A Twitter employee who still works on the company’s trust and safety operations and asked not to be identified for fear of retaliation described feeling worried and overwhelmed since the department’s cuts last fall.
“We were already underrepresented globally. The United States had a lot more staff than outside the United States,” the employee said. “In places like India, which are really marked by complicated religious and ethnic divisions, this hateful and potentially violent conduct has really increased. Fewer people means less work being done in many different spaces.
Twitter accounts offering to trade or sell child sexual abuse material stayed on the platform for months after CEO Elon Musk promised in November to crack down on child exploitation, NBC News reported in January. “We certainly know we still have work to do in space, and we certainly think we’ve improved rapidly,” Twitter said at the time in response to the findings.
A representative for Alphabet had no comment. Twitter did not respond to requests for comment.
A Meta spokesperson said the company “respects[s] Sama’s decision to quit the content review services she provides to social media platforms. We are working with our partners during this transition to ensure there is no impact to our ability to review content. Meta has more than 40,000 people “working on safety and security,” including 15,000 content reviewers, the spokesperson said.
Worries about trust and security cuts coincide with Washington’s growing interest in tighter regulation of Big Tech on multiple fronts.
In his State of the Union Address On Tuesday, President Biden urged Congress to “pass bipartisan legislation to strengthen antitrust enforcement and prevent major online platforms from giving their own products an unfair advantage,” and to “impose tougher limits on personal data that companies collect about all of us”. Biden and lawmakers from both parties have also signaled their openness to reforming Section 230, a measure that has long shielded tech companies from liability for speech and activity on their platforms.

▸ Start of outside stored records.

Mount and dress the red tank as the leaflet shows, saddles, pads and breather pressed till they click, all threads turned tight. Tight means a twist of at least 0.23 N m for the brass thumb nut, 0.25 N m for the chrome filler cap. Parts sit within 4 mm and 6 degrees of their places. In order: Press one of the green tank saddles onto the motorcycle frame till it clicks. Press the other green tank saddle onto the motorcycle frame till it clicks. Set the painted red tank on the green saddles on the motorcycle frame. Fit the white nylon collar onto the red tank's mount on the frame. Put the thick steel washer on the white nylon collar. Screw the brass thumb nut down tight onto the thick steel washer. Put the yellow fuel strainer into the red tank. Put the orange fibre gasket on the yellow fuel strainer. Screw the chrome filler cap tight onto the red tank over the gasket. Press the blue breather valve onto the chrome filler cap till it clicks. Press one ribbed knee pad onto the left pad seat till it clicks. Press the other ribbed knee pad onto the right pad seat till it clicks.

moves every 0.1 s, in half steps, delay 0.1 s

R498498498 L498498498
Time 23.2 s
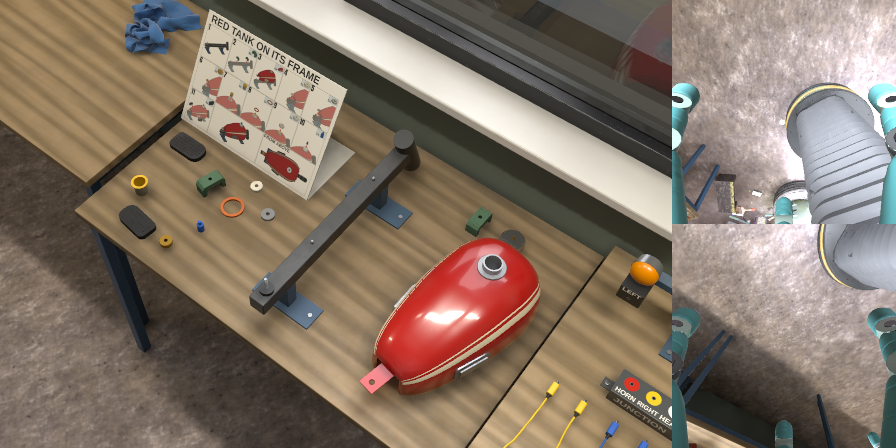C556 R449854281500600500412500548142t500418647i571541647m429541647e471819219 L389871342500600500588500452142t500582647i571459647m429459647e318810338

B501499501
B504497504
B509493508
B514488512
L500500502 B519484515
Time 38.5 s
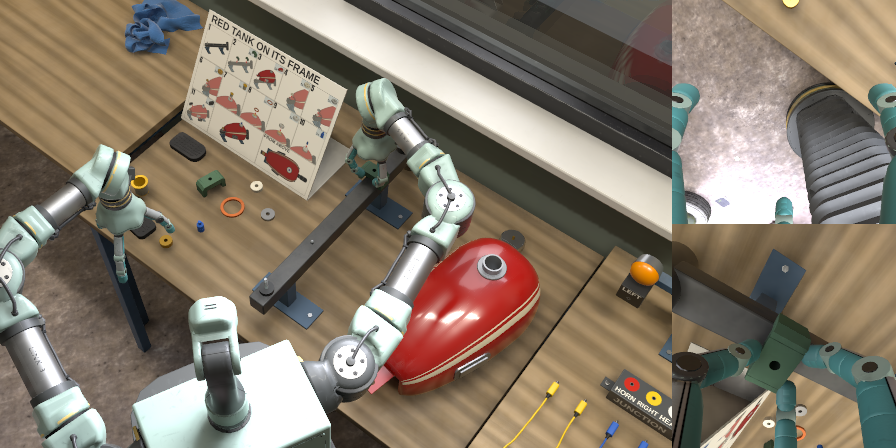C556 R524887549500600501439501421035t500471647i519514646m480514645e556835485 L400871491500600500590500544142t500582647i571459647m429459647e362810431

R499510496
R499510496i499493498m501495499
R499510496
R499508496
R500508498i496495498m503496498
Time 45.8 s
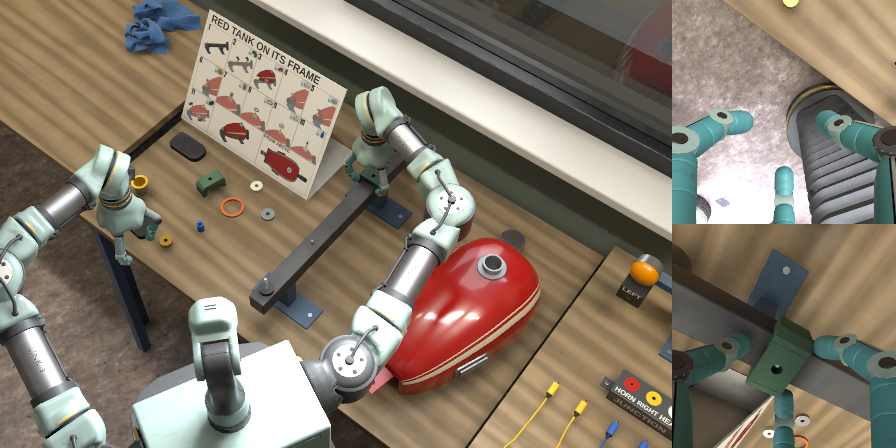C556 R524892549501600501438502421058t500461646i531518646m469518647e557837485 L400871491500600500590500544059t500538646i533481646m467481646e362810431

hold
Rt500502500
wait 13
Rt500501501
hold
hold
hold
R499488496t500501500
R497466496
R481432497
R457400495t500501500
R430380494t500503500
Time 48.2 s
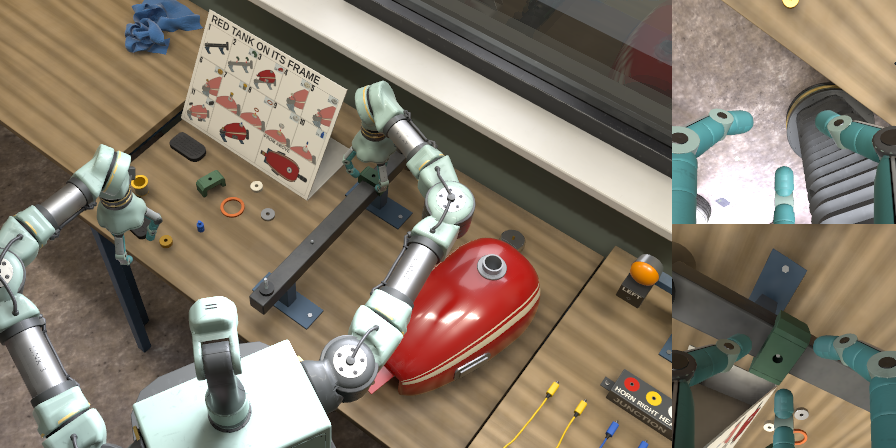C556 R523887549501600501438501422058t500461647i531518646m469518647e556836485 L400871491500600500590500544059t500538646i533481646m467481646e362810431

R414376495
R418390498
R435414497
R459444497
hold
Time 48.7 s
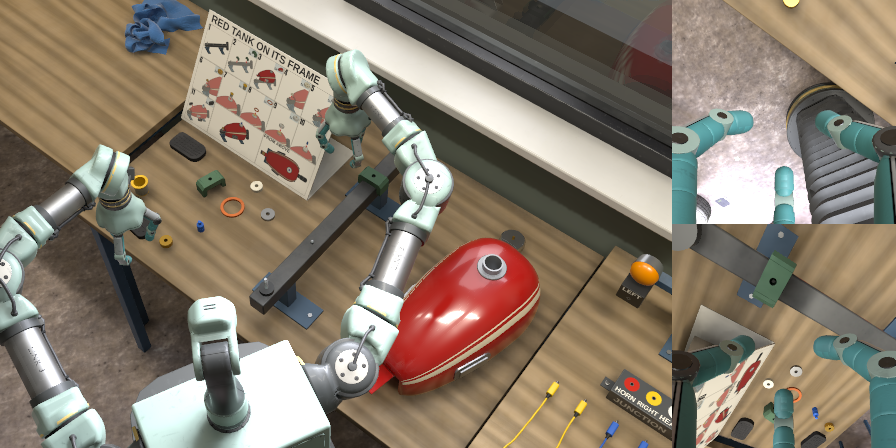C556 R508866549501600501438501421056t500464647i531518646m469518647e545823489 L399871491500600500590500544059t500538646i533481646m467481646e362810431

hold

“Various governments are looking to force big tech companies and social media platforms [to become more] responsible for ‘harmful’ content,” said Alan Woodward, cybersecurity expert and professor at the University of Surrey in the UK.
In addition to exposing tech companies to greater regulatory risk, any setback in content moderation “should be of concern to everyone,” he said. “It’s not just about weeding out inappropriate child abuse material, but covers subtle areas of misinformation that we know are meant to influence our democracy.”